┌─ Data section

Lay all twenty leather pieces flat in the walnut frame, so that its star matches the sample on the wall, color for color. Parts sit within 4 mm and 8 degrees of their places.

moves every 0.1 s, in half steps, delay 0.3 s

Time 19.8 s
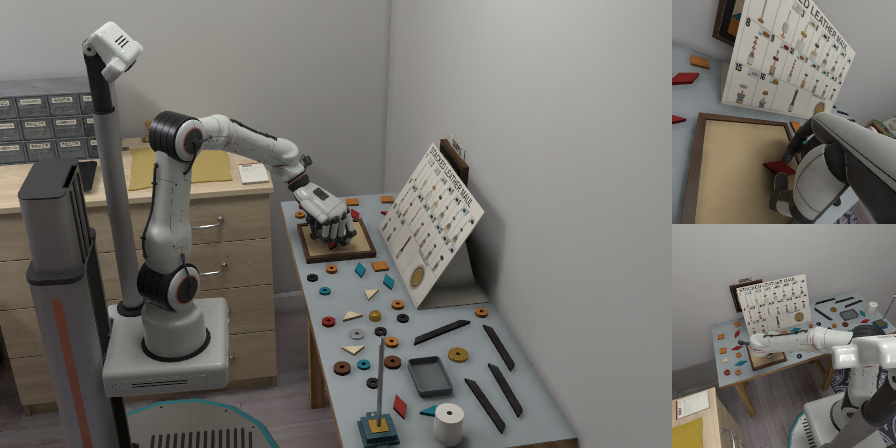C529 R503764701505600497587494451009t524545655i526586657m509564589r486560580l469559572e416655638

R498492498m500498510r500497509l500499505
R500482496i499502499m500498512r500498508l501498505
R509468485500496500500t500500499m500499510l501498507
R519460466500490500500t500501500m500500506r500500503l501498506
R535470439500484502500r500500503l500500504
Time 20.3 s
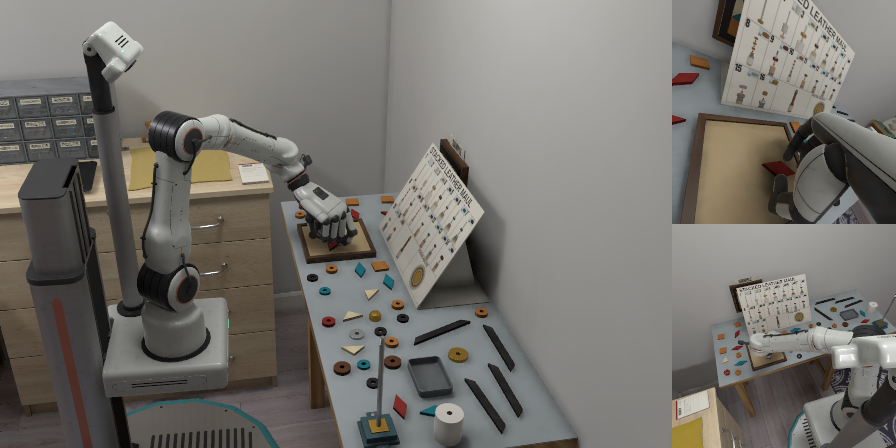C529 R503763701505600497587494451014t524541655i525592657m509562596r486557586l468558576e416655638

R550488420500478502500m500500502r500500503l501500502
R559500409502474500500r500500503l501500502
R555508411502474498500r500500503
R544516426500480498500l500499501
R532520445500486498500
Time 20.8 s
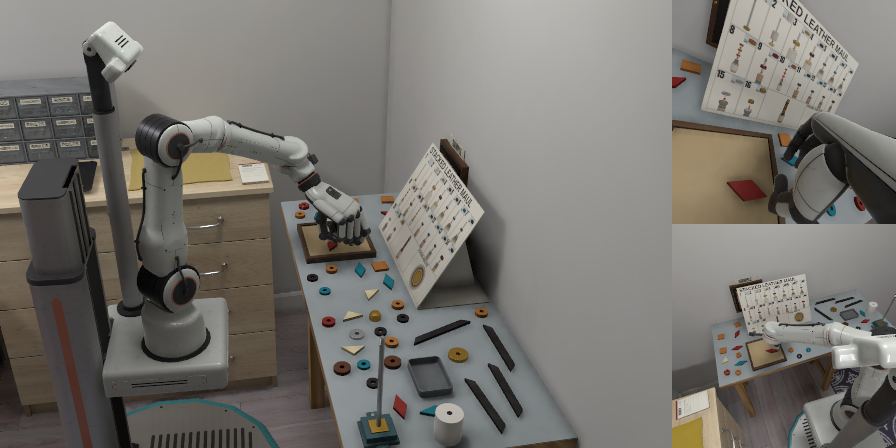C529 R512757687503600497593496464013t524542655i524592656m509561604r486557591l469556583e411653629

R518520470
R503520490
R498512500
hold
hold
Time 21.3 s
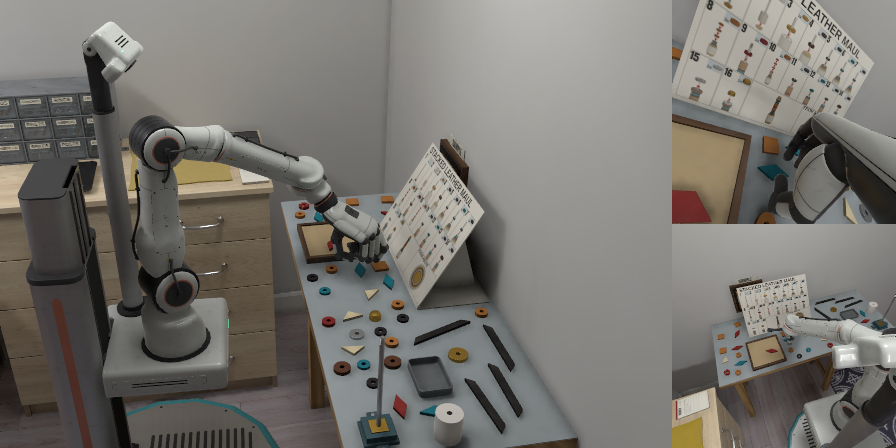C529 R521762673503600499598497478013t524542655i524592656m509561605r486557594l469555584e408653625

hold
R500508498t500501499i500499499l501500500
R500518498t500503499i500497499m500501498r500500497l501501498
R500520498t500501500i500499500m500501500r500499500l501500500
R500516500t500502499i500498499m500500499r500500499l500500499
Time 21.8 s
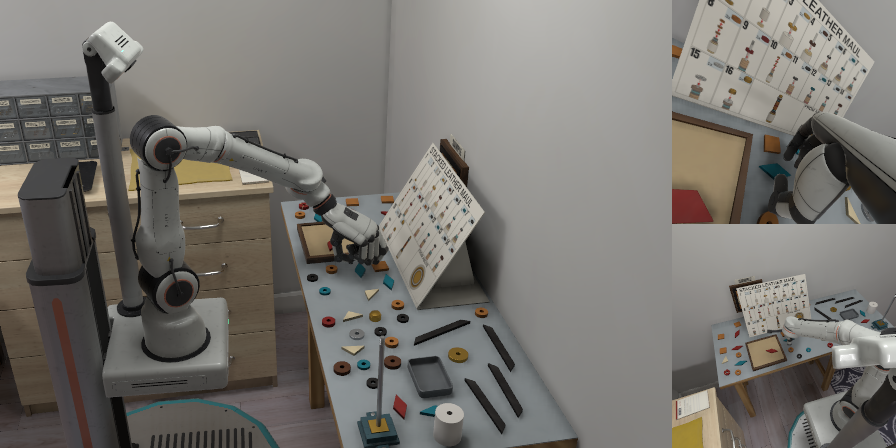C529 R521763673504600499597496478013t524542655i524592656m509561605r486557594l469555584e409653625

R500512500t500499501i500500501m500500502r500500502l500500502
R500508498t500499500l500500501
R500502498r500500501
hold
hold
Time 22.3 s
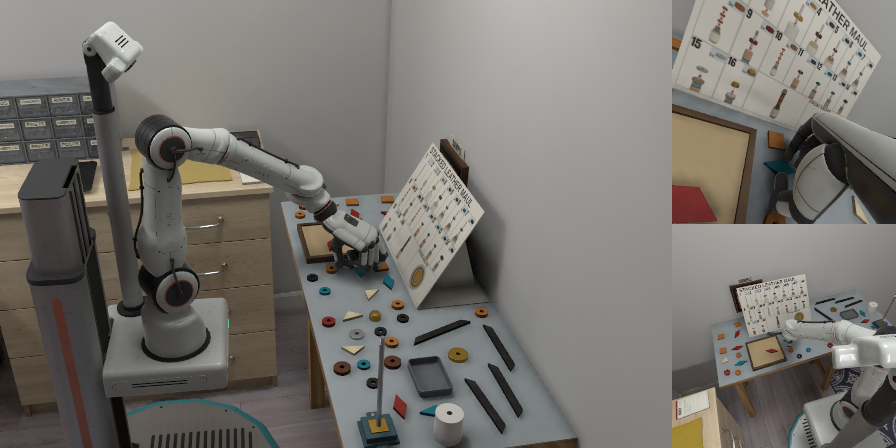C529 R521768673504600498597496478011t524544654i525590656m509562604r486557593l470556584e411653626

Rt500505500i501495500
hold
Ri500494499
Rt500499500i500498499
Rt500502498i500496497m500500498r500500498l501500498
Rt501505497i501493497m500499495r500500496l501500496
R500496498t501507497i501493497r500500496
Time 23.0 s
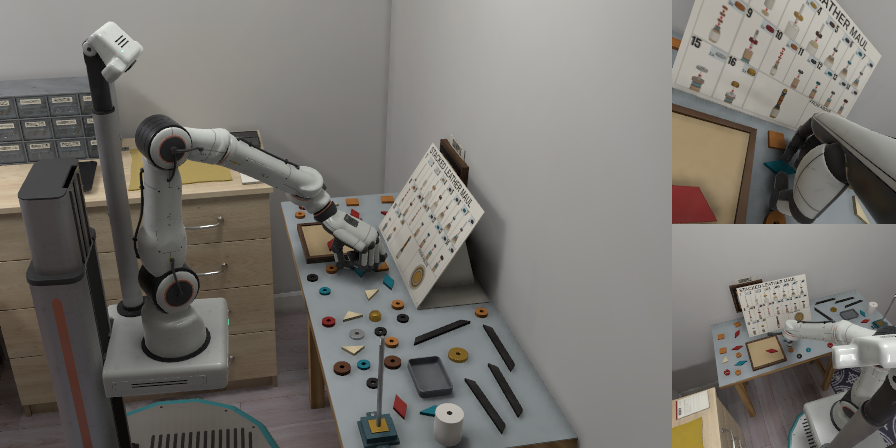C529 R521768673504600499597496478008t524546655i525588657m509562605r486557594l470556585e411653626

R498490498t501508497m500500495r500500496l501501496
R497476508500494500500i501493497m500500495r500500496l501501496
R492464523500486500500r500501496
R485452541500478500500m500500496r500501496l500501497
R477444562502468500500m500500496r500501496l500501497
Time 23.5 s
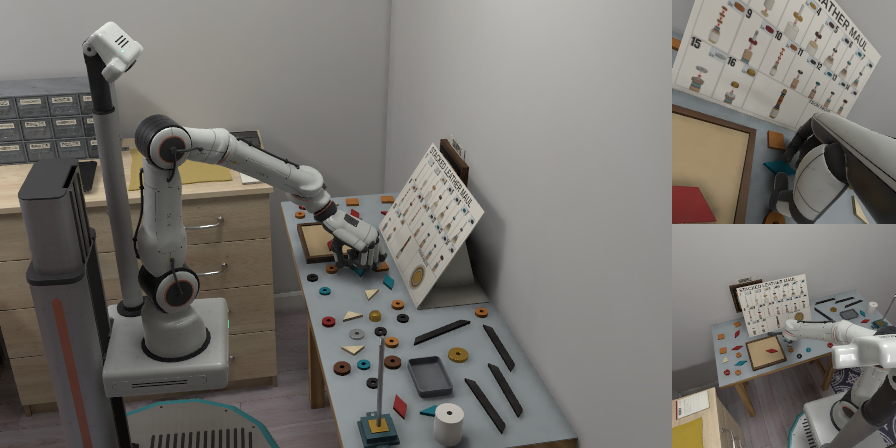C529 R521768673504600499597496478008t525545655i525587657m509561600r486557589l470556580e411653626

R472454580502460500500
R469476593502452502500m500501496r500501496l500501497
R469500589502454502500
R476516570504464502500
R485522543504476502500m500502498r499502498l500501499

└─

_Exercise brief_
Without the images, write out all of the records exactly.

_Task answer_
Lay all twenty leather pieces flat in the walnut frame, so that its star matches the sample on the wall, color for color. Parts sit within 4 mm and 8 degrees of their places.

moves every 0.1 s, in half steps, delay 0.3 s

Time 19.8 s
C529 R503764701505600497587494451009t524545655i526586657m509564589r486560580l469559572e416655638

R498492498m500498510r500497509l500499505
R500482496i499502499m500498512r500498508l501498505
R509468485500496500500t500500499m500499510l501498507
R519460466500490500500t500501500m500500506r500500503l501498506
R535470439500484502500r500500503l500500504
Time 20.3 s
C529 R503763701505600497587494451014t524541655i525592657m509562596r486557586l468558576e416655638

R550488420500478502500m500500502r500500503l501500502
R559500409502474500500r500500503l501500502
R555508411502474498500r500500503
R544516426500480498500l500499501
R532520445500486498500
Time 20.8 s
C529 R512757687503600497593496464013t524542655i524592656m509561604r486557591l469556583e411653629

R518520470
R503520490
R498512500
hold
hold
Time 21.3 s
C529 R521762673503600499598497478013t524542655i524592656m509561605r486557594l469555584e408653625

hold
R500508498t500501499i500499499l501500500
R500518498t500503499i500497499m500501498r500500497l501501498
R500520498t500501500i500499500m500501500r500499500l501500500
R500516500t500502499i500498499m500500499r500500499l500500499
Time 21.8 s
C529 R521763673504600499597496478013t524542655i524592656m509561605r486557594l469555584e409653625

R500512500t500499501i500500501m500500502r500500502l500500502
R500508498t500499500l500500501
R500502498r500500501
hold
hold
Time 22.3 s
C529 R521768673504600498597496478011t524544654i525590656m509562604r486557593l470556584e411653626

Rt500505500i501495500
hold
Ri500494499
Rt500499500i500498499
Rt500502498i500496497m500500498r500500498l501500498
Rt501505497i501493497m500499495r500500496l501500496
R500496498t501507497i501493497r500500496
Time 23.0 s
C529 R521768673504600499597496478008t524546655i525588657m509562605r486557594l470556585e411653626

R498490498t501508497m500500495r500500496l501501496
R497476508500494500500i501493497m500500495r500500496l501501496
R492464523500486500500r500501496
R485452541500478500500m500500496r500501496l500501497
R477444562502468500500m500500496r500501496l500501497
Time 23.5 s
C529 R521768673504600499597496478008t525545655i525587657m509561600r486557589l470556580e411653626

R472454580502460500500
R469476593502452502500m500501496r500501496l500501497
R469500589502454502500
R476516570504464502500
R485522543504476502500m500502498r499502498l500501499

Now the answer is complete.